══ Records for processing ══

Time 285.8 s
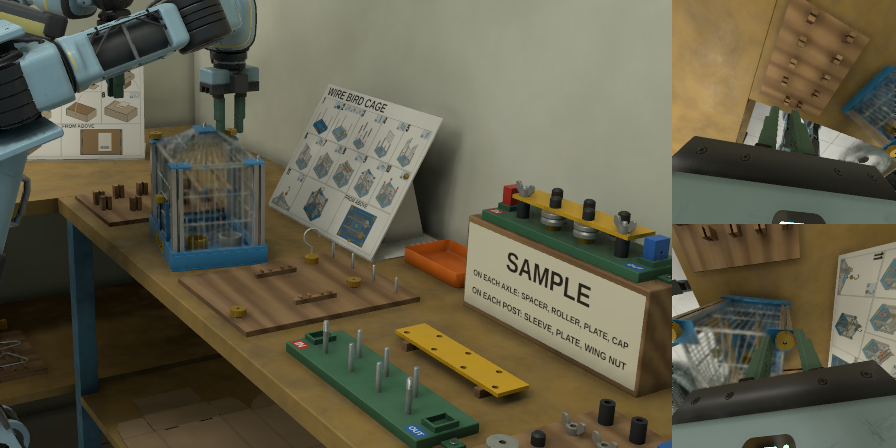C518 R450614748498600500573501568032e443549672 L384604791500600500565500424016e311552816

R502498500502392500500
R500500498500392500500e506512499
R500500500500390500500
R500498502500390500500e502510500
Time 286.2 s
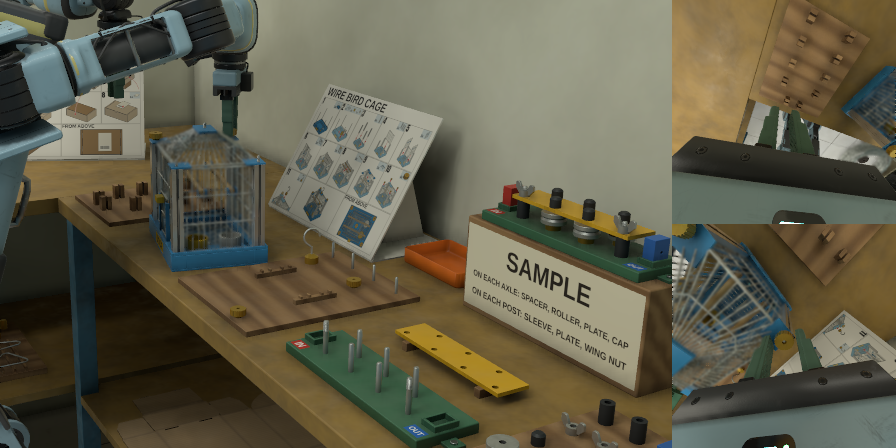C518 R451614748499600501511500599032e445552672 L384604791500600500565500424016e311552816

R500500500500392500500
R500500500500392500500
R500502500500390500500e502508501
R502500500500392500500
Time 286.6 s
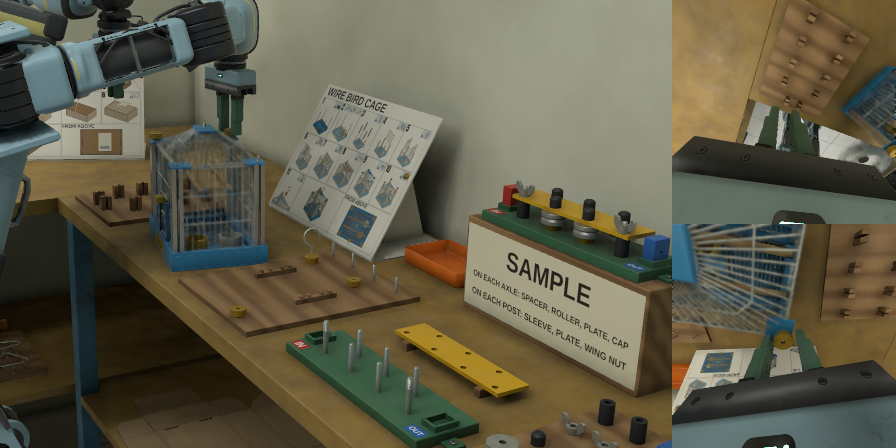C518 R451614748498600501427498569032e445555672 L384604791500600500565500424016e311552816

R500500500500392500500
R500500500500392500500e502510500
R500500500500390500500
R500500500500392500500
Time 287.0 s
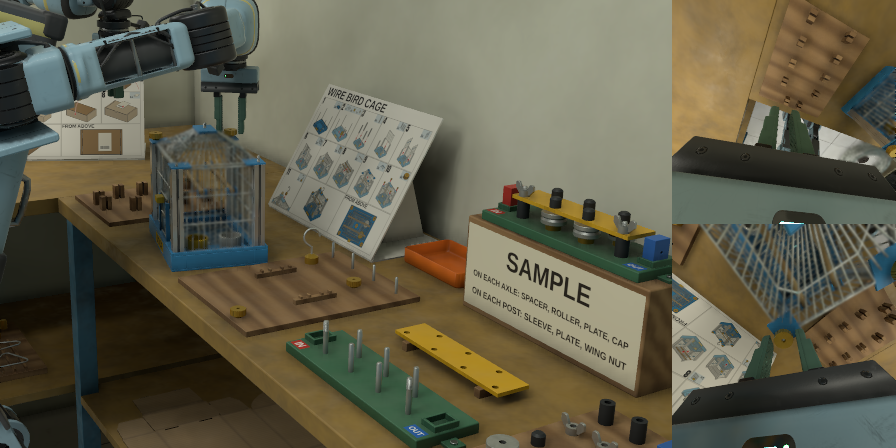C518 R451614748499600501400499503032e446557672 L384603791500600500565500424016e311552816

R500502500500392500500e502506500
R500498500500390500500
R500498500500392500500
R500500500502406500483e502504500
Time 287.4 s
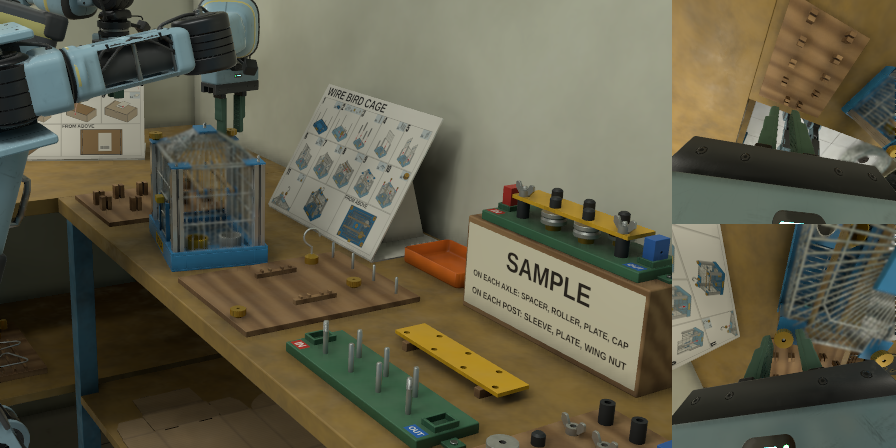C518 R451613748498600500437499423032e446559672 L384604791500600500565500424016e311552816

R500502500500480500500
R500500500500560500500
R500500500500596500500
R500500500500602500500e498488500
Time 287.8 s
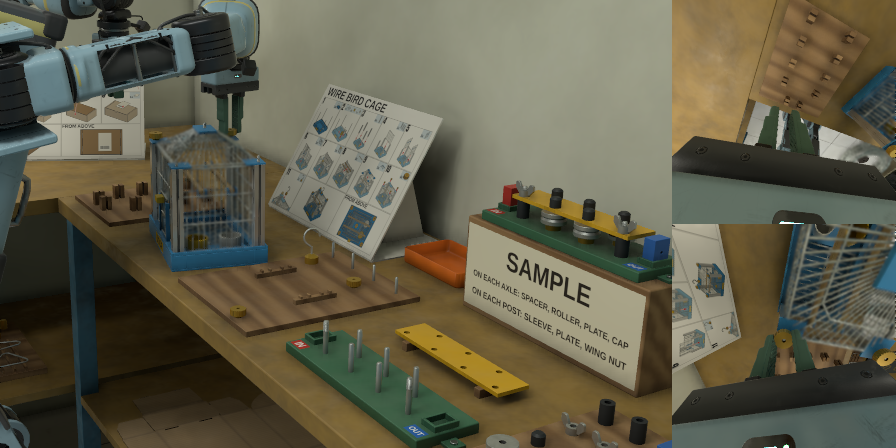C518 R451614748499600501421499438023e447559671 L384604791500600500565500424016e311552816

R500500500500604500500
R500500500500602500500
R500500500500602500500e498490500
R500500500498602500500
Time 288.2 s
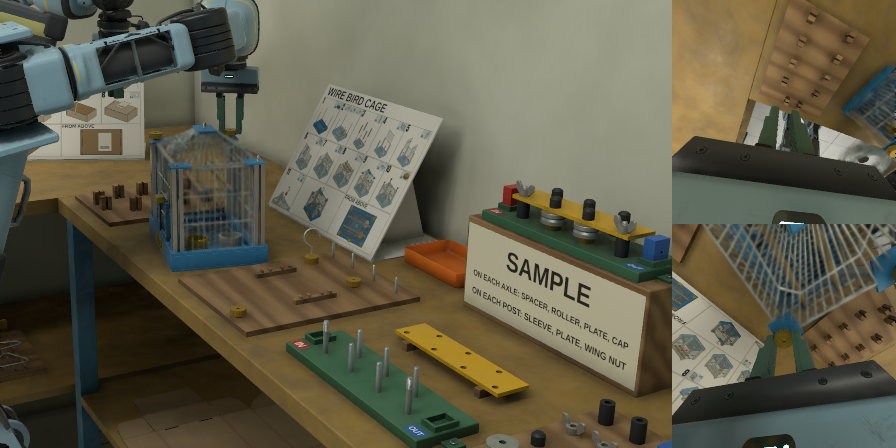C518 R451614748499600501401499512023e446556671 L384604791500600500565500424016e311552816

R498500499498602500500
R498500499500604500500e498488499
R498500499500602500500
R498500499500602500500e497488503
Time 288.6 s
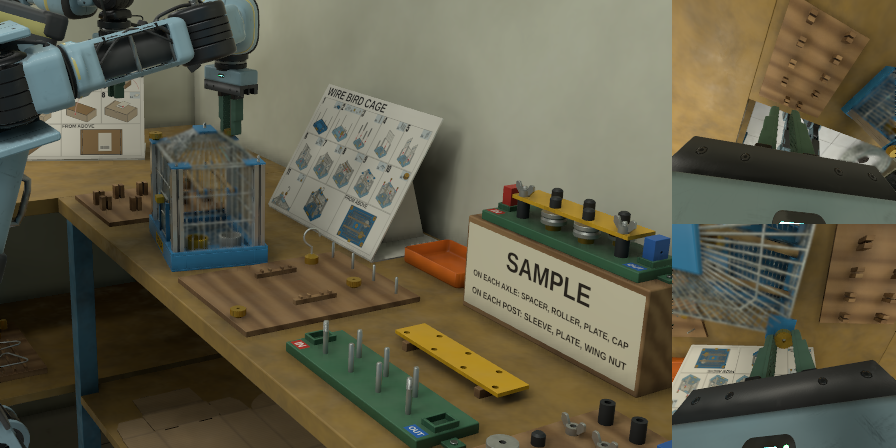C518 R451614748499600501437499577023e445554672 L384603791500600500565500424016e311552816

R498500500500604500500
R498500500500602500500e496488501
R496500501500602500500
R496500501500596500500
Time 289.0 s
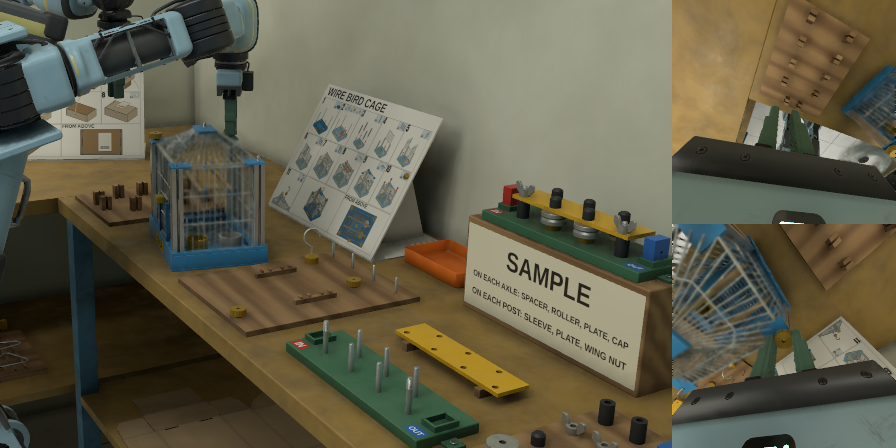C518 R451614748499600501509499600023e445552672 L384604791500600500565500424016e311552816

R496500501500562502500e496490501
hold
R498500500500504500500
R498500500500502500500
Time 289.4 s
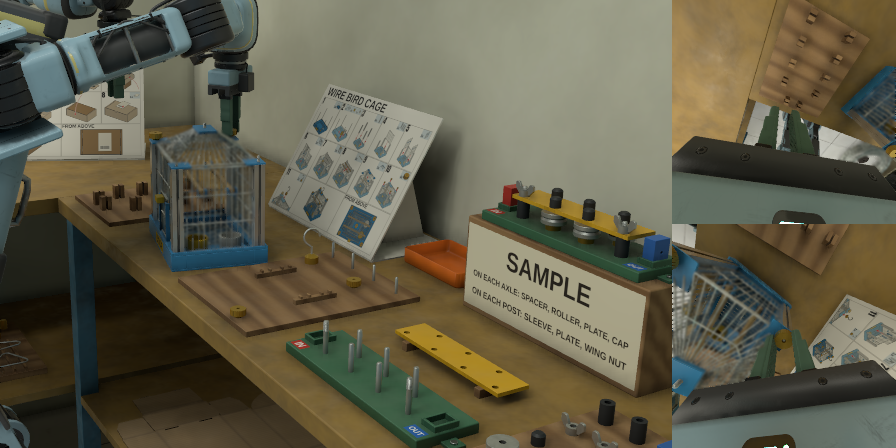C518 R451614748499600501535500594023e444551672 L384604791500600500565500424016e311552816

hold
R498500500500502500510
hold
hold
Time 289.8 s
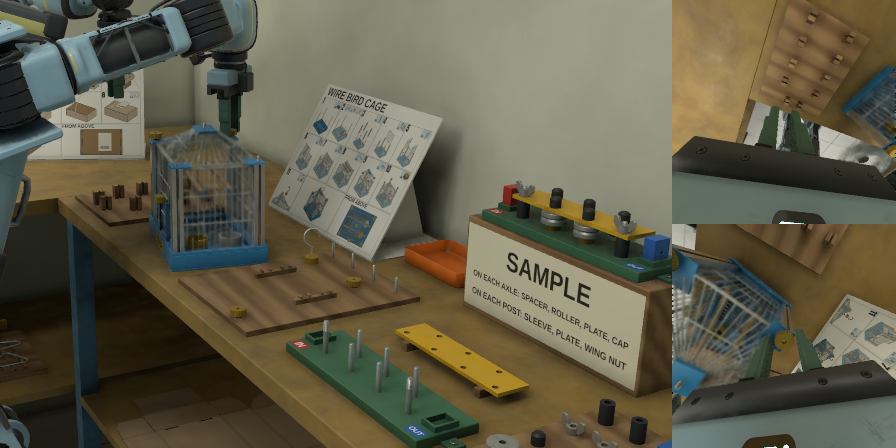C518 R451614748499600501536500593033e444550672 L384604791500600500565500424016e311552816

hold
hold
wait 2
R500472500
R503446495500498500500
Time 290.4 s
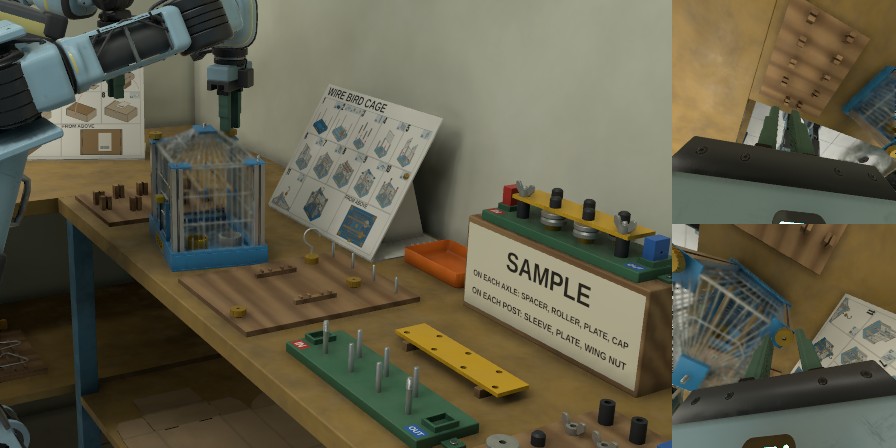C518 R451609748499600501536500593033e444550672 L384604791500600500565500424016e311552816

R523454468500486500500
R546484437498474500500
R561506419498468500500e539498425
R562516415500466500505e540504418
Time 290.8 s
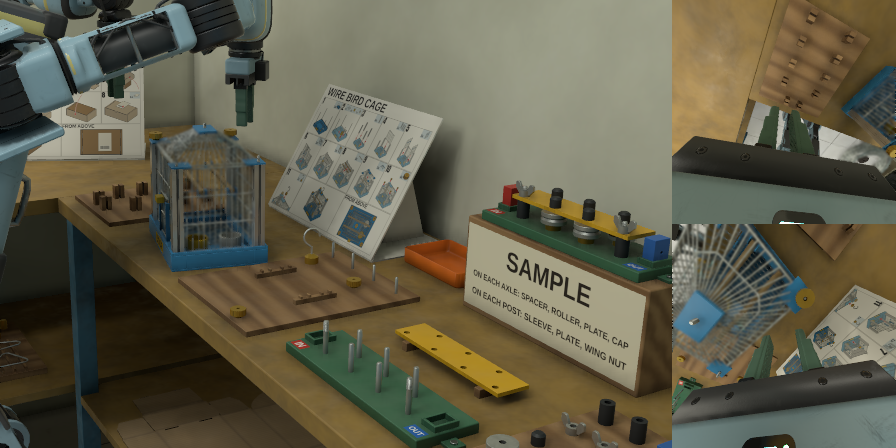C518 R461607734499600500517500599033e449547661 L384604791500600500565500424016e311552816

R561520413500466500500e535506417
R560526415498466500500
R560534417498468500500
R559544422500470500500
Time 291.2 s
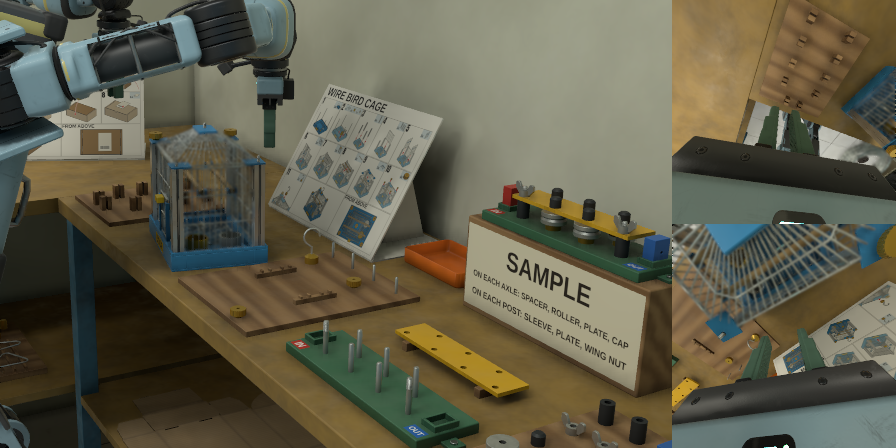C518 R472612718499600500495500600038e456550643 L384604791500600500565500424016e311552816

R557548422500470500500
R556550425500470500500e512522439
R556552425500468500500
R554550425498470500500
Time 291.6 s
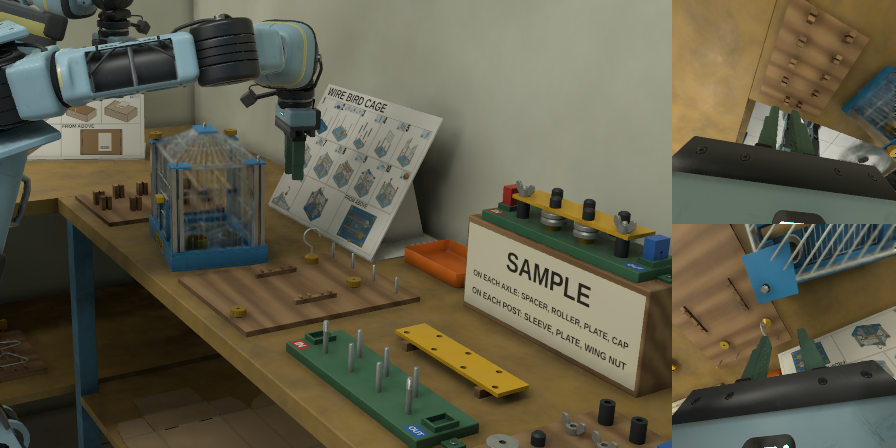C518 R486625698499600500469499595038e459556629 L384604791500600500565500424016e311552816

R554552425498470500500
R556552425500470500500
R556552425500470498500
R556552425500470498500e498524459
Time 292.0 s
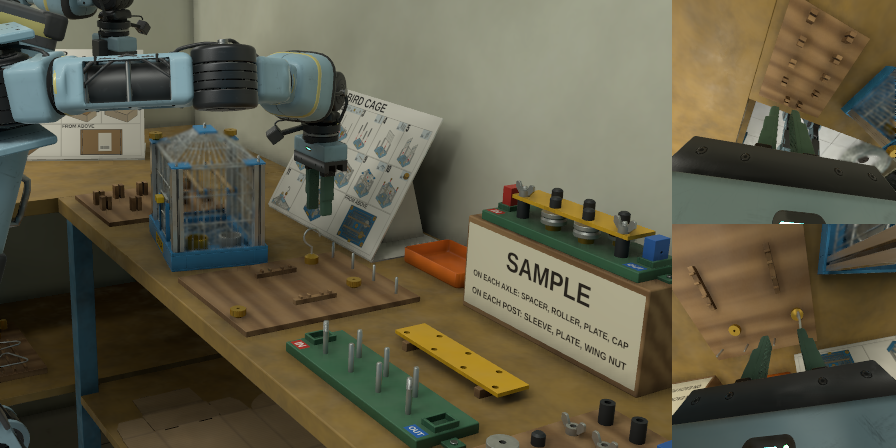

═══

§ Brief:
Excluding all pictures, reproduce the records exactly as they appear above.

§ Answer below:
Time 285.8 s
C518 R450614748498600500573501568032e443549672 L384604791500600500565500424016e311552816

R502498500502392500500
R500500498500392500500e506512499
R500500500500390500500
R500498502500390500500e502510500
Time 286.2 s
C518 R451614748499600501511500599032e445552672 L384604791500600500565500424016e311552816

R500500500500392500500
R500500500500392500500
R500502500500390500500e502508501
R502500500500392500500
Time 286.6 s
C518 R451614748498600501427498569032e445555672 L384604791500600500565500424016e311552816

R500500500500392500500
R500500500500392500500e502510500
R500500500500390500500
R500500500500392500500
Time 287.0 s
C518 R451614748499600501400499503032e446557672 L384603791500600500565500424016e311552816

R500502500500392500500e502506500
R500498500500390500500
R500498500500392500500
R500500500502406500483e502504500
Time 287.4 s
C518 R451613748498600500437499423032e446559672 L384604791500600500565500424016e311552816

R500502500500480500500
R500500500500560500500
R500500500500596500500
R500500500500602500500e498488500
Time 287.8 s
C518 R451614748499600501421499438023e447559671 L384604791500600500565500424016e311552816

R500500500500604500500
R500500500500602500500
R500500500500602500500e498490500
R500500500498602500500
Time 288.2 s
C518 R451614748499600501401499512023e446556671 L384604791500600500565500424016e311552816

R498500499498602500500
R498500499500604500500e498488499
R498500499500602500500
R498500499500602500500e497488503
Time 288.6 s
C518 R451614748499600501437499577023e445554672 L384603791500600500565500424016e311552816

R498500500500604500500
R498500500500602500500e496488501
R496500501500602500500
R496500501500596500500
Time 289.0 s
C518 R451614748499600501509499600023e445552672 L384604791500600500565500424016e311552816

R496500501500562502500e496490501
hold
R498500500500504500500
R498500500500502500500
Time 289.4 s
C518 R451614748499600501535500594023e444551672 L384604791500600500565500424016e311552816

hold
R498500500500502500510
hold
hold
Time 289.8 s
C518 R451614748499600501536500593033e444550672 L384604791500600500565500424016e311552816

hold
hold
wait 2
R500472500
R503446495500498500500
Time 290.4 s
C518 R451609748499600501536500593033e444550672 L384604791500600500565500424016e311552816

R523454468500486500500
R546484437498474500500
R561506419498468500500e539498425
R562516415500466500505e540504418
Time 290.8 s
C518 R461607734499600500517500599033e449547661 L384604791500600500565500424016e311552816

R561520413500466500500e535506417
R560526415498466500500
R560534417498468500500
R559544422500470500500
Time 291.2 s
C518 R472612718499600500495500600038e456550643 L384604791500600500565500424016e311552816

R557548422500470500500
R556550425500470500500e512522439
R556552425500468500500
R554550425498470500500
Time 291.6 s
C518 R486625698499600500469499595038e459556629 L384604791500600500565500424016e311552816

R554552425498470500500
R556552425500470500500
R556552425500470498500
R556552425500470498500e498524459
Time 292.0 s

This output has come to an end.